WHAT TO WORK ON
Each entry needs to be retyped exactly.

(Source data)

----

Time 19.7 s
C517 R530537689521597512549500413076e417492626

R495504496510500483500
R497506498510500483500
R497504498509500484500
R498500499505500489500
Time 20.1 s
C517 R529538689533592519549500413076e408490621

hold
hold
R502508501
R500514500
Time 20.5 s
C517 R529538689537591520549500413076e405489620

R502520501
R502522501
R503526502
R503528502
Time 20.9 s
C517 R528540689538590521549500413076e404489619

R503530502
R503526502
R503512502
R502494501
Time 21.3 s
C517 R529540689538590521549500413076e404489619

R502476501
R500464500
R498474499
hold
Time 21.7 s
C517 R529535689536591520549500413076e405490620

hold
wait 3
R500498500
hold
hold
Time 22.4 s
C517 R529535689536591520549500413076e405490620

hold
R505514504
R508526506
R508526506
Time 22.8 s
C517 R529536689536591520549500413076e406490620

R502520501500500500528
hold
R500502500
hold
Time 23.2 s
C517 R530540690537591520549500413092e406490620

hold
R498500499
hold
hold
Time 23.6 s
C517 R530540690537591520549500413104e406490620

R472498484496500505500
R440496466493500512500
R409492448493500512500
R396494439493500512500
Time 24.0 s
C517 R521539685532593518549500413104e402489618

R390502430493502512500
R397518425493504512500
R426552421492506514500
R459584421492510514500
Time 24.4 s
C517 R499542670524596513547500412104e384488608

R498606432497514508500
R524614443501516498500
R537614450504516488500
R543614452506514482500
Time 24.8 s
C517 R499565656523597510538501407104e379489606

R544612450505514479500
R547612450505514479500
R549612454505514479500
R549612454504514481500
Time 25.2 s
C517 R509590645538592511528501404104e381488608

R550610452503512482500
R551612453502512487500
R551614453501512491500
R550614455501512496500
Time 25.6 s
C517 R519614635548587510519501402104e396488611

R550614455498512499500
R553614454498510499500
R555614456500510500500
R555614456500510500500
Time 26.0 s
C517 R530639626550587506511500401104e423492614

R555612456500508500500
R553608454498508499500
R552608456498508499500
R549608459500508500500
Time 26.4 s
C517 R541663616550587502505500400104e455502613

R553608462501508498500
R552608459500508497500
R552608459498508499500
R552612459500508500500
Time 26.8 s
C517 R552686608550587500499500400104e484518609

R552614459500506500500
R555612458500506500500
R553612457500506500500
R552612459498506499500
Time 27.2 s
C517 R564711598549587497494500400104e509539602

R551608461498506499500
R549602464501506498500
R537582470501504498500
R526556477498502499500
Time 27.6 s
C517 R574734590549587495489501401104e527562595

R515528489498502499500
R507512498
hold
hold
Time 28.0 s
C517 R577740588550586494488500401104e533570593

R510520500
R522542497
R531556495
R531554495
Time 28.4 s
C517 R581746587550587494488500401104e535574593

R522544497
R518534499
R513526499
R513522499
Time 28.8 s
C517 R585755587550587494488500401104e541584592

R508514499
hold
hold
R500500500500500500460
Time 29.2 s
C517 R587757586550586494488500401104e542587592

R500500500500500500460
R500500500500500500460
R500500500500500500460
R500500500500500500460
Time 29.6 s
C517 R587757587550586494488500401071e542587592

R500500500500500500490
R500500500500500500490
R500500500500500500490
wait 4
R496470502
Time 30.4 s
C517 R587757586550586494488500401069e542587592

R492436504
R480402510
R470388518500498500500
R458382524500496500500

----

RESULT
Time 19.7 s
C517 R530537689521597512549500413076e417492626

R495504496510500483500
R497506498510500483500
R497504498509500484500
R498500499505500489500
Time 20.1 s
C517 R529538689533592519549500413076e408490621

hold
hold
R502508501
R500514500
Time 20.5 s
C517 R529538689537591520549500413076e405489620

R502520501
R502522501
R503526502
R503528502
Time 20.9 s
C517 R528540689538590521549500413076e404489619

R503530502
R503526502
R503512502
R502494501
Time 21.3 s
C517 R529540689538590521549500413076e404489619

R502476501
R500464500
R498474499
hold
Time 21.7 s
C517 R529535689536591520549500413076e405490620

hold
wait 3
R500498500
hold
hold
Time 22.4 s
C517 R529535689536591520549500413076e405490620

hold
R505514504
R508526506
R508526506
Time 22.8 s
C517 R529536689536591520549500413076e406490620

R502520501500500500528
hold
R500502500
hold
Time 23.2 s
C517 R530540690537591520549500413092e406490620

hold
R498500499
hold
hold
Time 23.6 s
C517 R530540690537591520549500413104e406490620

R472498484496500505500
R440496466493500512500
R409492448493500512500
R396494439493500512500
Time 24.0 s
C517 R521539685532593518549500413104e402489618

R390502430493502512500
R397518425493504512500
R426552421492506514500
R459584421492510514500
Time 24.4 s
C517 R499542670524596513547500412104e384488608

R498606432497514508500
R524614443501516498500
R537614450504516488500
R543614452506514482500
Time 24.8 s
C517 R499565656523597510538501407104e379489606

R544612450505514479500
R547612450505514479500
R549612454505514479500
R549612454504514481500
Time 25.2 s
C517 R509590645538592511528501404104e381488608

R550610452503512482500
R551612453502512487500
R551614453501512491500
R550614455501512496500
Time 25.6 s
C517 R519614635548587510519501402104e396488611

R550614455498512499500
R553614454498510499500
R555614456500510500500
R555614456500510500500
Time 26.0 s
C517 R530639626550587506511500401104e423492614

R555612456500508500500
R553608454498508499500
R552608456498508499500
R549608459500508500500
Time 26.4 s
C517 R541663616550587502505500400104e455502613

R553608462501508498500
R552608459500508497500
R552608459498508499500
R552612459500508500500
Time 26.8 s
C517 R552686608550587500499500400104e484518609

R552614459500506500500
R555612458500506500500
R553612457500506500500
R552612459498506499500
Time 27.2 s
C517 R564711598549587497494500400104e509539602

R551608461498506499500
R549602464501506498500
R537582470501504498500
R526556477498502499500
Time 27.6 s
C517 R574734590549587495489501401104e527562595

R515528489498502499500
R507512498
hold
hold
Time 28.0 s
C517 R577740588550586494488500401104e533570593

R510520500
R522542497
R531556495
R531554495
Time 28.4 s
C517 R581746587550587494488500401104e535574593

R522544497
R518534499
R513526499
R513522499
Time 28.8 s
C517 R585755587550587494488500401104e541584592

R508514499
hold
hold
R500500500500500500460
Time 29.2 s
C517 R587757586550586494488500401104e542587592

R500500500500500500460
R500500500500500500460
R500500500500500500460
R500500500500500500460
Time 29.6 s
C517 R587757587550586494488500401071e542587592

R500500500500500500490
R500500500500500500490
R500500500500500500490
wait 4
R496470502
Time 30.4 s
C517 R587757586550586494488500401069e542587592

R492436504
R480402510
R470388518500498500500
R458382524500496500500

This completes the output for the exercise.